Судмедэксперт Лонго прислал ей фотографию для опознания – и сразу же позвонил.
– По всей видимости, лицевые травмы вызваны бычьей головой. Убийца действительно выдолбил ее от шеи до мозга, а затем нахлобучил этот жуткий колпак на череп жертвы на манер сплошной маски. Но внутри оставались позвонки животного и часть мышечной ткани. Они-то и изуродовали лицо парнишки.
Парнишки… Лонго употребил правильное слово. Убитому было не больше двадцати лет. Крашенные в черный – воронова крыла – цвет, небрежно подстриженные волосы. Должно быть, гот. Криминалисты уже прогнали отпечатки его пальцев по общенациональной базе данных – впустую. Он никогда не отбывал наказание и даже ни разу не задерживался полицией за мелкие правонарушения. Результатов из Автоматизированной национальной системы генетической информации еще не поступало – для проведения всех необходимых анализов требовалось время.
– Это его и убило?
– Нет, он был уже мертв.
– Причина смерти?
– Чутье меня не обмануло. Передоз. Сегодня утром пришли результаты токсикологического анализа. В крови клиента обнаружено почти два грамма героина.
– Почему ты думаешь, что он умер от передоза?
– Никто не в состоянии пережить такую сильную интоксикацию. Имей в виду, что я говорю о почти чистом героине.
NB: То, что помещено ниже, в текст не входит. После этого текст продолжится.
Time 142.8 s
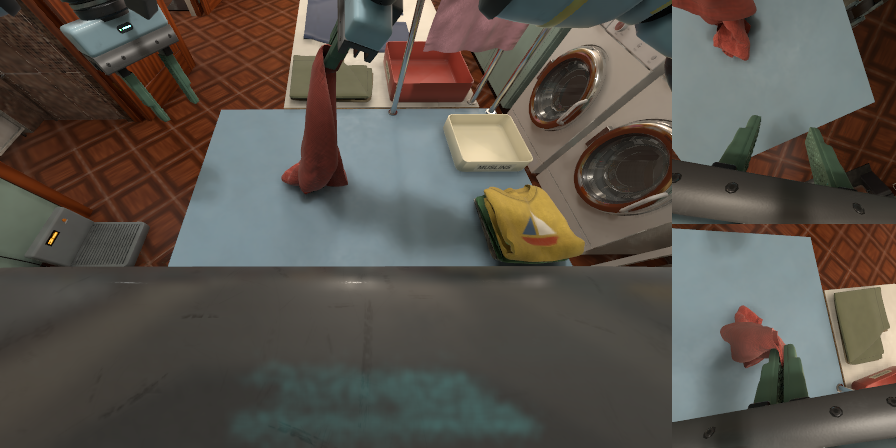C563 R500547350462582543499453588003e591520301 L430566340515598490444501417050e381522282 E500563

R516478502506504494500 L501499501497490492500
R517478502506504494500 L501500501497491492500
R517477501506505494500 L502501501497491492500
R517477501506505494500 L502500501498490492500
С другой стороны, любые иные повреждения отсутствуют.
Анаис перестала строчить в блокноте.
– Что ты называешь почти чистым героином?
– Концентрацию активного вещества в пределах восьмидесяти процентов.
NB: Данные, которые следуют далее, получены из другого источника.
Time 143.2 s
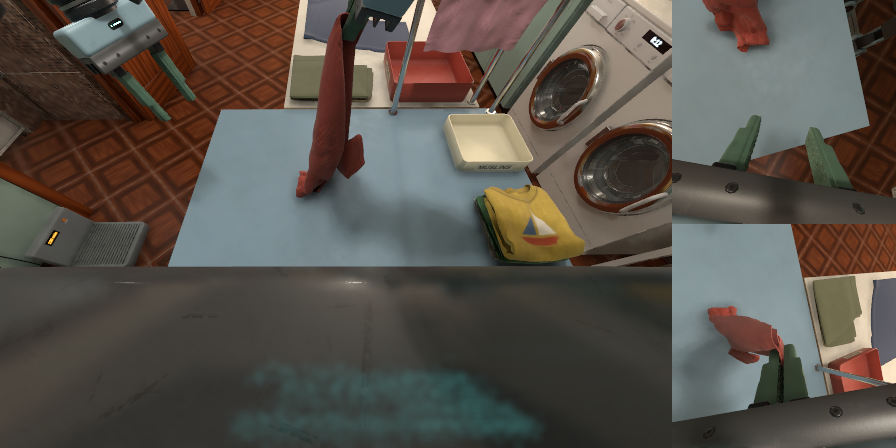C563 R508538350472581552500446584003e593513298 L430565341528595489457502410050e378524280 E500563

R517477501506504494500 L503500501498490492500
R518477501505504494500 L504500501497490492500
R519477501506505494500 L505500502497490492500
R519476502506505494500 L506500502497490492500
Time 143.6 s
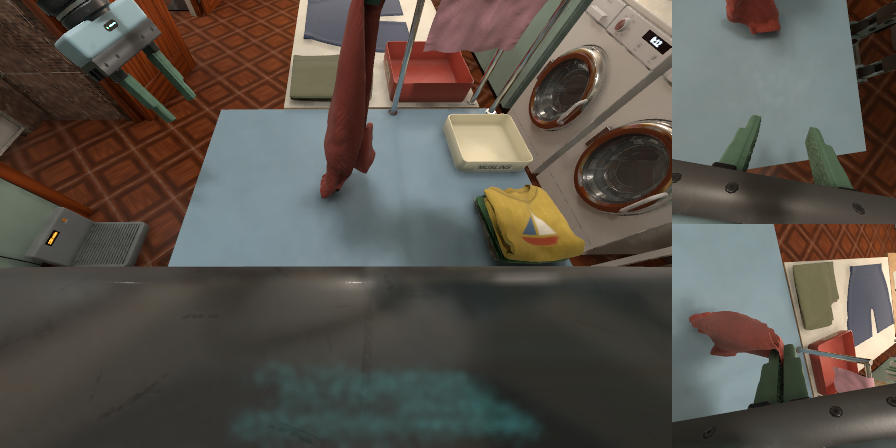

Анаис хорошо знала мир наркотиков. Успела познакомиться с ним в Орлеане – городе, служившем перекрестком наркоторговли в регионе Иль-де-Франс. И потому ей было известно, что дури такой степени чистоты на рынке не бывает. Нигде. Особенно в Бордо.
– Что еще ты можешь сказать по результатам токсикологического анализа?
– Тебя интересует имя и адрес дилера?
Анаис оставила этот укол без ответа.
– Ясно одно, – продолжил Лонго. – Жертва – нарк со стажем. Я ведь показывал тебе его руку. Так вот, я обнаружил следы уколов даже на кистях. Носовые перегородки исследовать не удалось ввиду плачевного состояния костей и хрящей, но мне никакие подтверждения и не требовались. Клиент сидел на герыче давно и плотно. И ни за что не рискнул бы уколоться, если бы знал, что ему подсунули.